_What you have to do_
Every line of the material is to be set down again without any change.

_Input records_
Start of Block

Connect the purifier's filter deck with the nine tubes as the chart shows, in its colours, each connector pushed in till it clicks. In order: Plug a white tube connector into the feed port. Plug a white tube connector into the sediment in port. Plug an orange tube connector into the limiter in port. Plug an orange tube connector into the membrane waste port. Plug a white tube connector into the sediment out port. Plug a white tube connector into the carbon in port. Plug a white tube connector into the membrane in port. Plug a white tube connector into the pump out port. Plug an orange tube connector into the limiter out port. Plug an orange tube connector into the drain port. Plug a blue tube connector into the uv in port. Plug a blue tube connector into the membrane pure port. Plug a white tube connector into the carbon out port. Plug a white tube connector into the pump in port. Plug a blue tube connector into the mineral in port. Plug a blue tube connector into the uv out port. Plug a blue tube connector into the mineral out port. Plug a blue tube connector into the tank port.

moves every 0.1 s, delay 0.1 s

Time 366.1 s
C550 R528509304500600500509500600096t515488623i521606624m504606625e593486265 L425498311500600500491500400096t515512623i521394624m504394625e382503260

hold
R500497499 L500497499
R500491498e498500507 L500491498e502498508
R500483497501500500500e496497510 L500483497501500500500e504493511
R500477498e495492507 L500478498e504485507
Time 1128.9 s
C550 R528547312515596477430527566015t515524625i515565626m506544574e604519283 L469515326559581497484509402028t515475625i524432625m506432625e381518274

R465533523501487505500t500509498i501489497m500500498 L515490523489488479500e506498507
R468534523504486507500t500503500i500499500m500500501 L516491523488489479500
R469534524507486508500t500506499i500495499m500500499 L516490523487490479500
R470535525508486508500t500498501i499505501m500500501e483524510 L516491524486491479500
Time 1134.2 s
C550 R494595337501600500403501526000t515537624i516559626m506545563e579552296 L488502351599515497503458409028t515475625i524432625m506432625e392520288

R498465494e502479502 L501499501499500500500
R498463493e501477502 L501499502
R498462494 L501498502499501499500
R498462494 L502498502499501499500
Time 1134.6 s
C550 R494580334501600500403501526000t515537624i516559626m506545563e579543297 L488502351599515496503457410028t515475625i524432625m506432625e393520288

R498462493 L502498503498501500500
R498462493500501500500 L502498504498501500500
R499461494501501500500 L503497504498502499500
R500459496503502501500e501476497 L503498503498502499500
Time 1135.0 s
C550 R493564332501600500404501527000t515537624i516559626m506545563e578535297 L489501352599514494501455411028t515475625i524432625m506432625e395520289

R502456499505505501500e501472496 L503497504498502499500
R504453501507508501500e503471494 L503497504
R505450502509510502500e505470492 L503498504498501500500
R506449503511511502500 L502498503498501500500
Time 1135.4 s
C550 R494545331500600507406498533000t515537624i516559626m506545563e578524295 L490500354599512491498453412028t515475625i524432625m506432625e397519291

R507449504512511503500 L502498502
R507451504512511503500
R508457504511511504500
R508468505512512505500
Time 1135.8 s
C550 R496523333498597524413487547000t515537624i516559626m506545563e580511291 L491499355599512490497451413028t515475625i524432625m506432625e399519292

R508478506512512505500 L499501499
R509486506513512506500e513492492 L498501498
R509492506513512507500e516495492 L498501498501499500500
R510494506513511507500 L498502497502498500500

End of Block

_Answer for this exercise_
Connect the purifier's filter deck with the nine tubes as the chart shows, in its colours, each connector pushed in till it clicks. In order: Plug a white tube connector into the feed port. Plug a white tube connector into the sediment in port. Plug an orange tube connector into the limiter in port. Plug an orange tube connector into the membrane waste port. Plug a white tube connector into the sediment out port. Plug a white tube connector into the carbon in port. Plug a white tube connector into the membrane in port. Plug a white tube connector into the pump out port. Plug an orange tube connector into the limiter out port. Plug an orange tube connector into the drain port. Plug a blue tube connector into the uv in port. Plug a blue tube connector into the membrane pure port. Plug a white tube connector into the carbon out port. Plug a white tube connector into the pump in port. Plug a blue tube connector into the mineral in port. Plug a blue tube connector into the uv out port. Plug a blue tube connector into the mineral out port. Plug a blue tube connector into the tank port.

moves every 0.1 s, delay 0.1 s

Time 366.1 s
C550 R528509304500600500509500600096t515488623i521606624m504606625e593486265 L425498311500600500491500400096t515512623i521394624m504394625e382503260

hold
R500497499 L500497499
R500491498e498500507 L500491498e502498508
R500483497501500500500e496497510 L500483497501500500500e504493511
R500477498e495492507 L500478498e504485507
Time 1128.9 s
C550 R528547312515596477430527566015t515524625i515565626m506544574e604519283 L469515326559581497484509402028t515475625i524432625m506432625e381518274

R465533523501487505500t500509498i501489497m500500498 L515490523489488479500e506498507
R468534523504486507500t500503500i500499500m500500501 L516491523488489479500
R469534524507486508500t500506499i500495499m500500499 L516490523487490479500
R470535525508486508500t500498501i499505501m500500501e483524510 L516491524486491479500
Time 1134.2 s
C550 R494595337501600500403501526000t515537624i516559626m506545563e579552296 L488502351599515497503458409028t515475625i524432625m506432625e392520288

R498465494e502479502 L501499501499500500500
R498463493e501477502 L501499502
R498462494 L501498502499501499500
R498462494 L502498502499501499500
Time 1134.6 s
C550 R494580334501600500403501526000t515537624i516559626m506545563e579543297 L488502351599515496503457410028t515475625i524432625m506432625e393520288

R498462493 L502498503498501500500
R498462493500501500500 L502498504498501500500
R499461494501501500500 L503497504498502499500
R500459496503502501500e501476497 L503498503498502499500
Time 1135.0 s
C550 R493564332501600500404501527000t515537624i516559626m506545563e578535297 L489501352599514494501455411028t515475625i524432625m506432625e395520289

R502456499505505501500e501472496 L503497504498502499500
R504453501507508501500e503471494 L503497504
R505450502509510502500e505470492 L503498504498501500500
R506449503511511502500 L502498503498501500500
Time 1135.4 s
C550 R494545331500600507406498533000t515537624i516559626m506545563e578524295 L490500354599512491498453412028t515475625i524432625m506432625e397519291

R507449504512511503500 L502498502
R507451504512511503500
R508457504511511504500
R508468505512512505500
Time 1135.8 s
C550 R496523333498597524413487547000t515537624i516559626m506545563e580511291 L491499355599512490497451413028t515475625i524432625m506432625e399519292

R508478506512512505500 L499501499
R509486506513512506500e513492492 L498501498
R509492506513512507500e516495492 L498501498501499500500
R510494506513511507500 L498502497502498500500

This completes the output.